Appendix A: The analytics_init_config.yml File

The analytics_init_config.yml is an important configuration file in Autonomous Identity. For each deployment, you customize the parameters to the environment. Deployers should configure this file before ingesting the input data into Cassandra.

The process to use the analytics_init_config.yml is as follows:

On the target node, use the analytics create-template command to generate the analytics_init_config.yml file.
Make changes to the analytics_init_config.yml tailored to your deployment and production environment.
Run the analytics apply-template command to apply your changes. The output file is analytics_config.yml file that is used for the other analytics jobs.

Note

Do not make changes to the analytics_config.yml. If you want to make changes to the configuration, update the analytics_init_config.yml file and then re-run the analytics create-template command.

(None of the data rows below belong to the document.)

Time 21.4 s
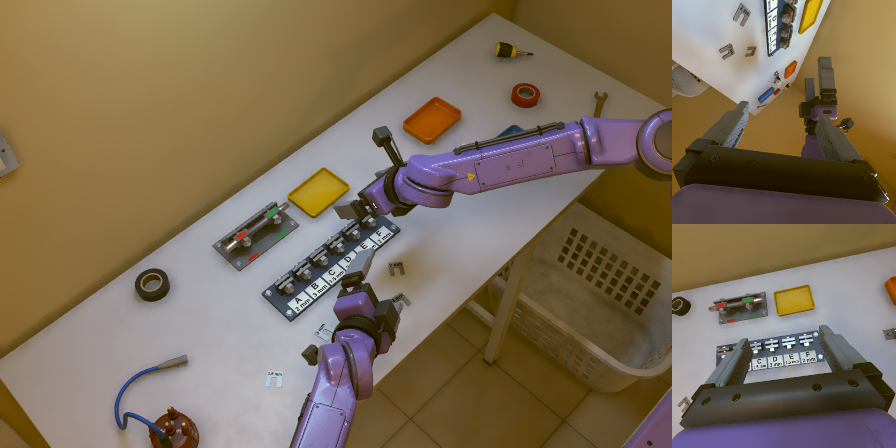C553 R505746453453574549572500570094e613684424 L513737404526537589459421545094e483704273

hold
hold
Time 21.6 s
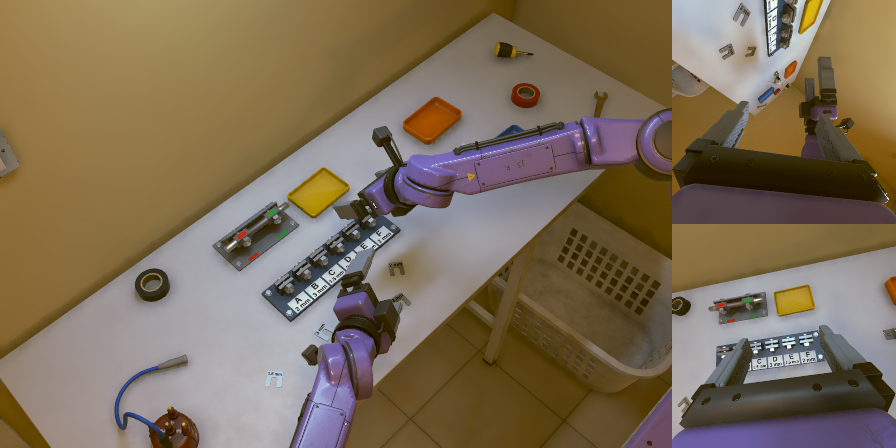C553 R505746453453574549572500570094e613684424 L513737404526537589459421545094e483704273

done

The file is used to do the following:

Sets the input and output paths.
Configures the association rule options.
Sets the user attributes to be used for training.
Sets up connection to the Cassandra database.
Configures column names and mappings for the UI dataload.

The following analytics_init_config.yml file version is v0.32.0. The file is not expected to change much for each release, but some revision will occur intermittently.

################################
# Common configuration options #
################################
common:
  base_path:                /data/              # Base directory for analytics I/O. Configurable.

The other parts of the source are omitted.